Малюта сошел с помоста уже не так твердо, как взошел на него. Раскоряченно, грузно, с истомной медлительностью, как будто сама земля отягощала его ноги, переступал он через ступени и, казалось, не чаял дождаться их конца. Подьячий кинулся помочь ему, но Малюта зло оттолкнул его и, еще тяжелей вгрузая ногами в ступени, спустился на землю, стал, набычившийся, неподступный, мучительно силясь вдохнуть полной грудью… Вздымающиеся лопатки, казалось, сдирали с его спины и тянули вверх за собой взбухший, сукровичный пласт кожи, и боль заставляла его опускать лопатки. Но он все-таки превозмог боль, вдохнул, тягуче, надрывно, с яростной силой, как будто отнимал этот вдох у кого-то, и вдруг улыбнулся – мирно, облегченно, и было это так неожиданно и страшно, как если бы вдруг улыбнулся мертвец.
Сава, скорбный, обникший, с гримасой обреченности на синюшно-бледном лице, поднес ему одежды и замер перед ним в каком-то жутком, исступленном восхищении.
– Вот и расквитал нас с тобой Махоня, – сказал Малюта, принимаясь надевать на себя одежду. – Осталось и тебе, чтоб ты на то ума себе впредь купил.
– Вовек тебя не забуду! – вышептал истово Сава.
– То уж блажь, – насупился Малюта. – Помни паче заповеди да царю не вини более.
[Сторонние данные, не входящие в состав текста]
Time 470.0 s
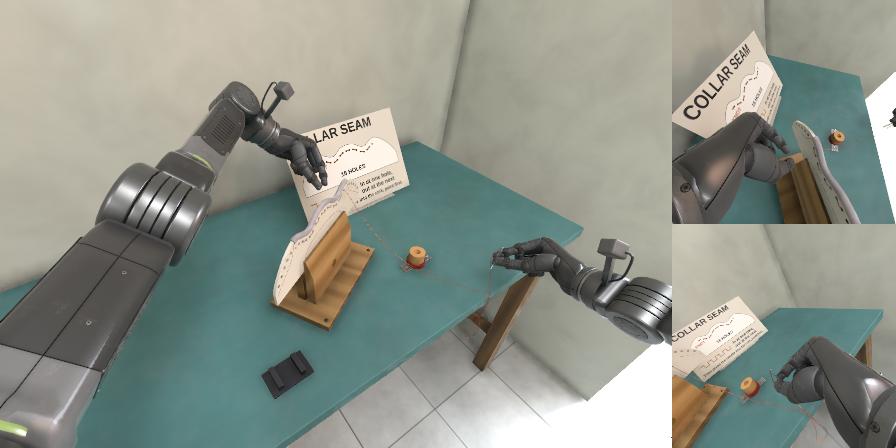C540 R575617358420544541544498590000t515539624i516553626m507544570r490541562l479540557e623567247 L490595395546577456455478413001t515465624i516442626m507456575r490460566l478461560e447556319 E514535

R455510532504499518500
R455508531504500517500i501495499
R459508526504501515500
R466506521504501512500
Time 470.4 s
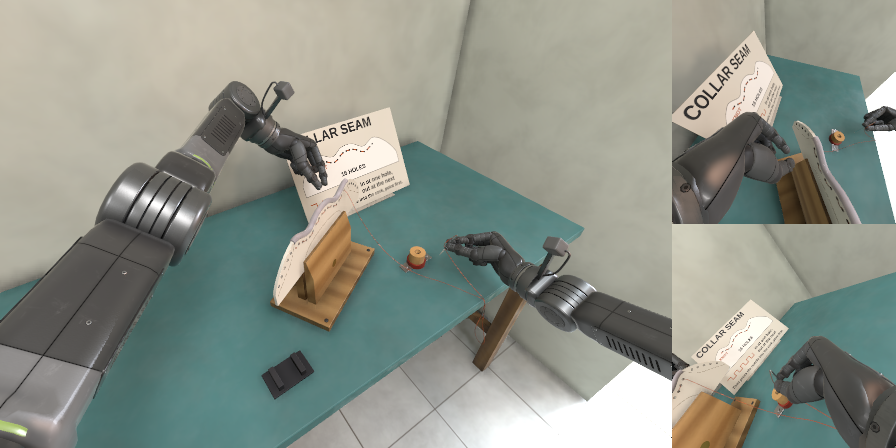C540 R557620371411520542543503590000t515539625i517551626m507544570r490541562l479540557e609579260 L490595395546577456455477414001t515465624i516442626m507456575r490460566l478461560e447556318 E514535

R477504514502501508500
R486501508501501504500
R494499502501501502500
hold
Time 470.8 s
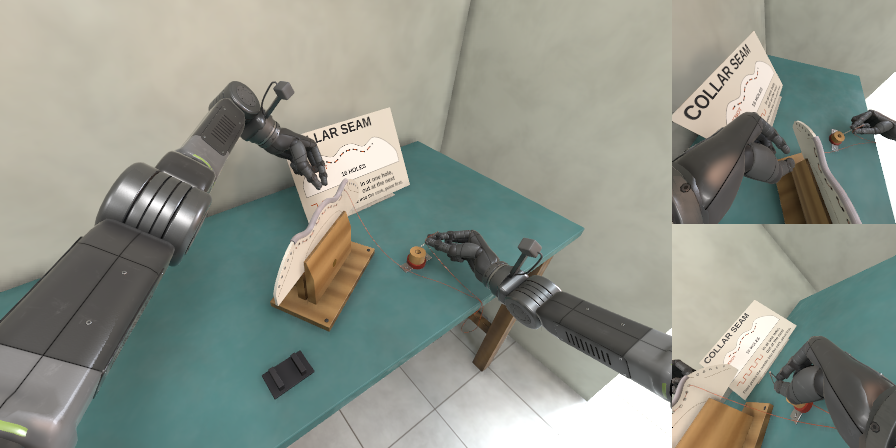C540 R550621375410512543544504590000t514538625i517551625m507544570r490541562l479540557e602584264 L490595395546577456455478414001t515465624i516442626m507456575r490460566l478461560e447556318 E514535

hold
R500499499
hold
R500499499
Не то быть тебе у меня на взыскании, а уж я из тебя непременно бебехи вытрушу.
– Оженюсь я, – сказал Сава уже без стыдливости, без смущения. – Коли быть мне еще на кресу[250]… Дал бы Бог! На свадьбу тебя покличу.
– Не кличь, не пойду, – отчужденно буркнул Малюта. – Я хоть породы не знатной, не жирной, да с чернью мне сябровать, однако ж, непристойно.
– И то верно, – безобидно согласился Сава. – А вот жли вздумаешь хоромы рубить – кличь меня… Никого иного не кличь – меня, Саву, кличь! Срублю табе диво дивное, чево в век никому не рубил. Все бояре завидовать станут табе! За вступку твою я табе своей хитростью отплачу… коли ноне сдюжу Махоню.
– Сдюжишь… Нынче у него рука легка.
– Легка? – ухмыльнулся печально Сава. – Вон души не вышибет – в лавку вшибет. Кабыть мне твою силу… Впервой зрю такое! Да и люд, поглянь, попритих… Штоб вот так с-под Махони с полусотней вставать – не видывали такового еще на торгу.
4
Фетинья две недели ходила в Кремль, к царскому дворцу, – выслеживала Малюту, чтоб поклониться ему, поблагодарить за Саву… Самое дорогое, что было у нее, – иконку Одигитрии в серебряном окладе с жемчугами и каменьями, которой ее благословила мать, выдавая замуж, понесла ему в дар. Готова была в ноги упасть и молить принять – так была переполнена благодарностью ее душа. Сава, которого она после торговой казни еле живого, с изодранной в клочья спиной привезла к себе, сказал ей – из последних сил:
– Ну, баба, коли быть мне еще на кресу, пыдем с тобой под венец.